Legal authority can be politicized, but tonight reminds me of some big differences between law and politics.
The Democrats need to flip 23 seats to take control of the House. There’s a lot of hopeful GOP thinking that the Dems can be kept slightly under that amount, with Republicans retaining a (very slim) majority. I am not a good enough analyst of electoral politics to know whether that is realistic or not; many smart people who are seem to think there’s not much hope. They do suggest, though, that the damage will be contained: No blue wave, GOP holds the Senate, maybe even gains a seat or three, and loses the House by a sliver — Dems flip 28 seats or thereabouts.

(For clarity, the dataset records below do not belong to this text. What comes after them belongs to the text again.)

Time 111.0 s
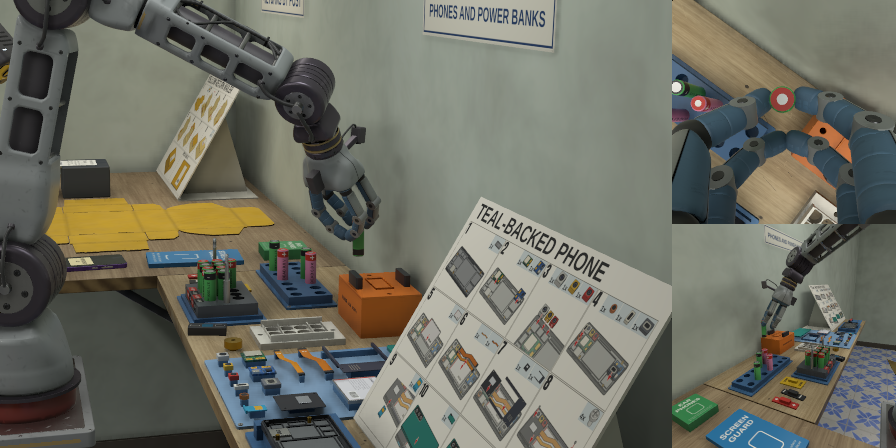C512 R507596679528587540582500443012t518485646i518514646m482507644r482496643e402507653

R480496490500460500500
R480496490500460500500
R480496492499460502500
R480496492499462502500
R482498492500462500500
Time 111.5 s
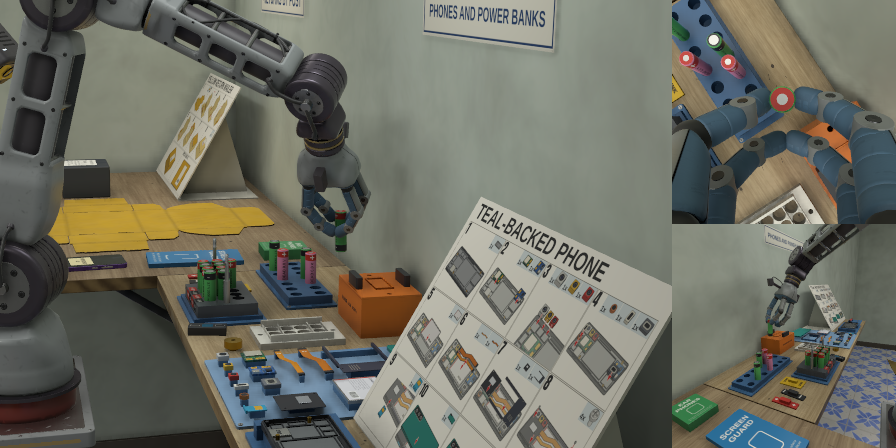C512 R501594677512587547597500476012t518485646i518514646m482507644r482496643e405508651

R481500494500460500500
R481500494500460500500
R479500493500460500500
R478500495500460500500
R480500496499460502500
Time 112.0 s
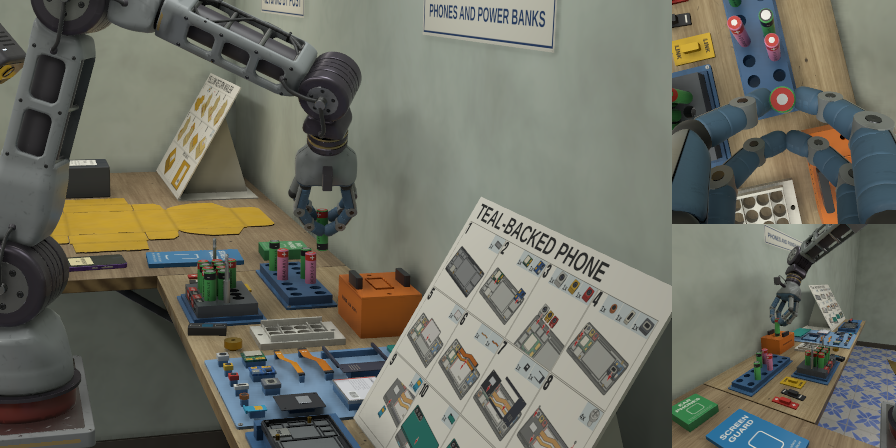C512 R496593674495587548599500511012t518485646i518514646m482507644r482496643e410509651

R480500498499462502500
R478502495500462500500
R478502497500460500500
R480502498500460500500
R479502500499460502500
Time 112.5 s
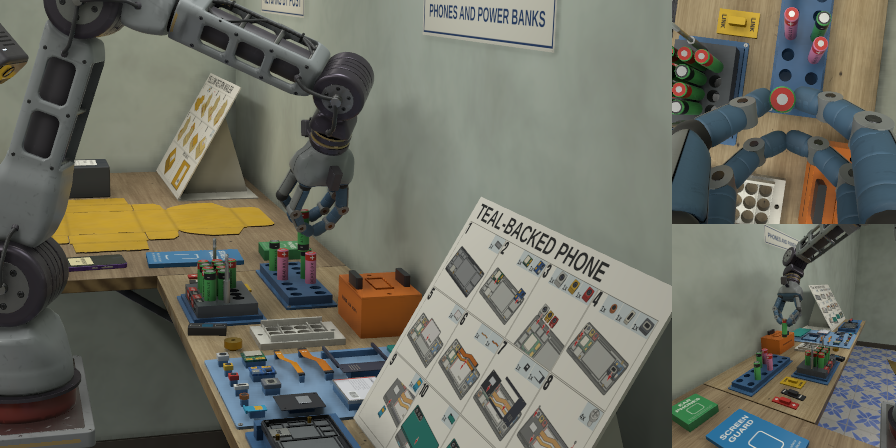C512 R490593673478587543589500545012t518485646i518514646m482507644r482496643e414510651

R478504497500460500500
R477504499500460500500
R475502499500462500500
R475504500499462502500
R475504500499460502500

From a political standpoint, I suppose that would be looked at as a Republican win. Surely the White House would say so, and it would defy historical trends about midterms in the second year of a presidency.
But that political win would be a big loss as far as the law is concerned. If Republicans lose the House, even by one seat, control of all committees is transferred to Democrats. And with control goes subpoena power.
I don’t mean to suggest that congressional oversight is a legal process, the way judicial proceedings and law-enforcement investigations are. But congressional subpoenas are legal process, enforceable by contempt — including contempt prosecutions (although if Democrats take control, they should not hold their breath waiting for the Trump Justice Department to respond to their inevitable criminal referrals). And these days, oversight more and more resembles criminal investigation, with Congress attempting to use its more limited investigative powers to probe misconduct that the executive branch’s investigative agencies are slow (at best) to address.
If Democrats win a House majority, even by a margin that the political analysts regard as a disappointment, you can bank on this: The congressional probes of possible investigative abuses by the Obama Justice Department and FBI in connection with the 2016 election will be kaput — over. There will undoubtedly be some feverish GOP activity in the lame-duck period to push out some interim reports, but that will be it. If you want final judgments, they will have to await the eventual report of DOJ inspector general Michael Horowitz — in addition to whatever, if anything, is being done by Utah U.S. attorney John Huber, the prosecutor Attorney General Jeff Sessions assigned to examine the FISA surveillance of former Trump campaign adviser Carter Page. How long will that take? If past is prologue, it could be many months.
While the investigations of the investigators would be over, the investigations of President Trump will be in full swing — his businesses; any Trump conglomerate reliance on Russian financing; claimed violations of the emoluments clause; his tax returns; the alleged damage done by the deregulation policies to the environment, public health, worker safety, minority rights, etc.
This anti-Trump investigative aggression in a Democrat-controlled House might be a bad strategy. Smarter Democrats know it could turn off the public and help Trump’s 2020 reelection bid. But the base wants these investigations — and even impeachment, if they can get it — and the base would be served. If the Democrats win the House, no matter by how little, the Left will call the tune. It will have subpoena power, and the House committees will suddenly have a media megaphone the GOP-led committees never did.
Interestingly, if Democrats take over the House, there is only one way we would get disclosure from the Justice Department and FBI of documents pertaining to the 2016 Trump-Russia investigation that the Republican House committees were pushing for. That would be if President Trump ordered disclosure.
But then again, the president could have ordered disclosure any time these last two years. Yet, he didn’t. Would a full-court press of Democratic investigative pressure change his mind? We might be about to find out.